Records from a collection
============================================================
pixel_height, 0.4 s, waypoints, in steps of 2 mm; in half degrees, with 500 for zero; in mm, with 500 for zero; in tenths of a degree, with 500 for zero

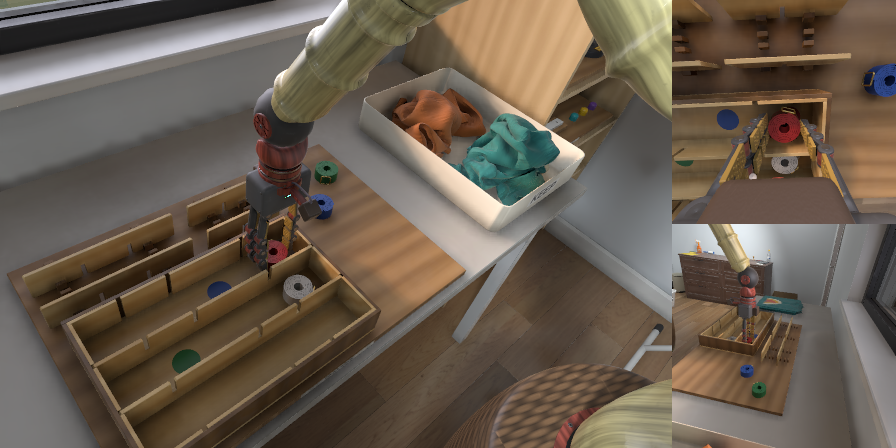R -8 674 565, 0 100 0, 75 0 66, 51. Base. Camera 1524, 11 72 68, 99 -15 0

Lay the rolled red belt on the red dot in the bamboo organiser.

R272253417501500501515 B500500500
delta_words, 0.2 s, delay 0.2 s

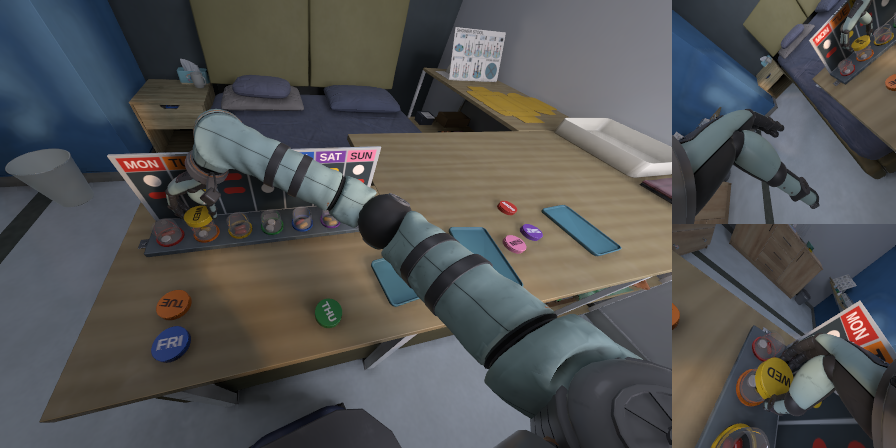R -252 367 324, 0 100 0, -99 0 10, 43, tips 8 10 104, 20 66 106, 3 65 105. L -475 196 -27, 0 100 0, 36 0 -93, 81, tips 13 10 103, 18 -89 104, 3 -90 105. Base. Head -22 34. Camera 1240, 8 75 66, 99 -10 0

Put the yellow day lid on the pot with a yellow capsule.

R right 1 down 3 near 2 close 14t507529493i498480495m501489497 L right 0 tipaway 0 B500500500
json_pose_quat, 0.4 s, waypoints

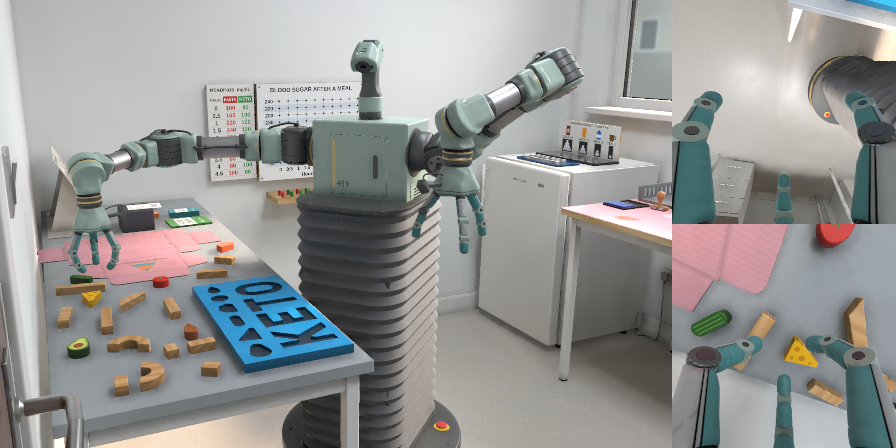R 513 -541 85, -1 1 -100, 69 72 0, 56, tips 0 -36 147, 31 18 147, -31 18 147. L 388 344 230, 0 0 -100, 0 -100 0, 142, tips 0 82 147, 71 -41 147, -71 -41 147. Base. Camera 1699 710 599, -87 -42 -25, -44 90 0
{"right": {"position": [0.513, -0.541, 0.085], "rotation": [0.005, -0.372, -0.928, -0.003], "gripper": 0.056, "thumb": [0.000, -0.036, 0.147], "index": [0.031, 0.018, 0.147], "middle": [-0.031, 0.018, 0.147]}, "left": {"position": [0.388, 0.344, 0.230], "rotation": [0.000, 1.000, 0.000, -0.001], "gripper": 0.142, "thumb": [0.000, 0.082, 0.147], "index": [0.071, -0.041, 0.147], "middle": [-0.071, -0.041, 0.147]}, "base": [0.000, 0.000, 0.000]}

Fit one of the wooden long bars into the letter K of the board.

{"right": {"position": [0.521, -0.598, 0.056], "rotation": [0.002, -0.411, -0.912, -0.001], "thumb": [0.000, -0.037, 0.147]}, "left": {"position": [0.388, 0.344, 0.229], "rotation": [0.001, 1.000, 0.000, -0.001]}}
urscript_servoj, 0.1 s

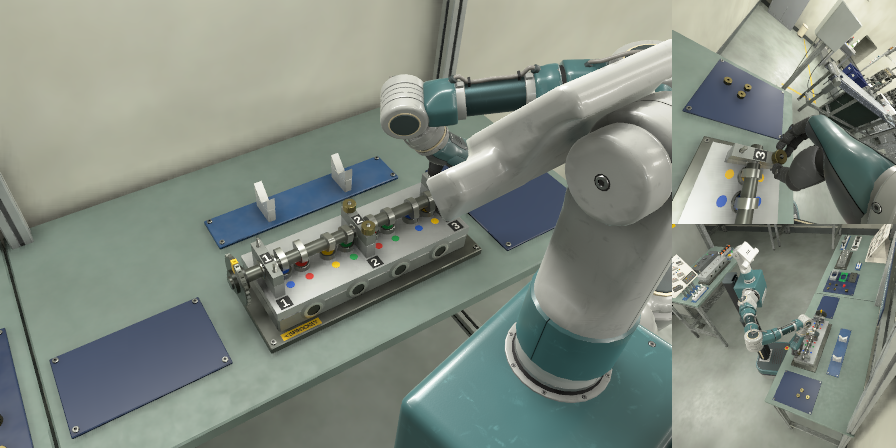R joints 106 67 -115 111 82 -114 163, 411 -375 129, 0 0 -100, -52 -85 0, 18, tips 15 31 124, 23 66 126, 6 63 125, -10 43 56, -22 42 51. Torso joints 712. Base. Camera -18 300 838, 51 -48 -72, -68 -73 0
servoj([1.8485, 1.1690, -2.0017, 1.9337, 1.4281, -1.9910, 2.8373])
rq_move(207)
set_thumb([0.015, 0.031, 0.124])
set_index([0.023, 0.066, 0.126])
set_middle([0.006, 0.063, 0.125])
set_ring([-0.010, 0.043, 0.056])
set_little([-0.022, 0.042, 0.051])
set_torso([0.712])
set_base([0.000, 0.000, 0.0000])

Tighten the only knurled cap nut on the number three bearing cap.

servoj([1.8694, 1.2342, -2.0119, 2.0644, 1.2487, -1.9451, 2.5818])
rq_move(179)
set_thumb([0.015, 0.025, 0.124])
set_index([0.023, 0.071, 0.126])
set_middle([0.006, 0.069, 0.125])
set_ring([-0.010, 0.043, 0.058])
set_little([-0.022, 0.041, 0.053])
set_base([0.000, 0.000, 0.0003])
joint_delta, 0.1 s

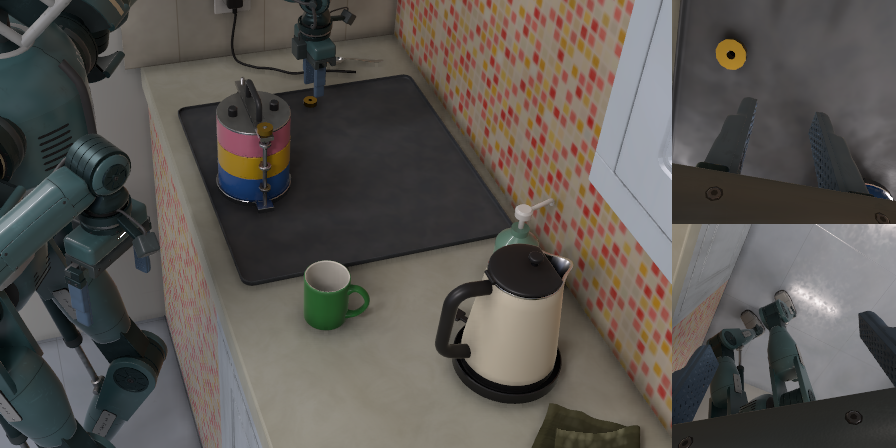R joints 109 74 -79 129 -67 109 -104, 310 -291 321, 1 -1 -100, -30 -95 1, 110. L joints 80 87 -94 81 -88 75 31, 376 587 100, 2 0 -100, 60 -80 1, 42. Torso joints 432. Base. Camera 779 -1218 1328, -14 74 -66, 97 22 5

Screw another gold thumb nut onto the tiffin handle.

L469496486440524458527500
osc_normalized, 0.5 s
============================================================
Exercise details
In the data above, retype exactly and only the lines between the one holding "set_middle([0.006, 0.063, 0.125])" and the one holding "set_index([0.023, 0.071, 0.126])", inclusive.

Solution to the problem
set_middle([0.006, 0.063, 0.125])
set_ring([-0.010, 0.043, 0.056])
set_little([-0.022, 0.042, 0.051])
set_torso([0.712])
set_base([0.000, 0.000, 0.0000])

Tighten the only knurled cap nut on the number three bearing cap.

servoj([1.8694, 1.2342, -2.0119, 2.0644, 1.2487, -1.9451, 2.5818])
rq_move(179)
set_thumb([0.015, 0.025, 0.124])
set_index([0.023, 0.071, 0.126])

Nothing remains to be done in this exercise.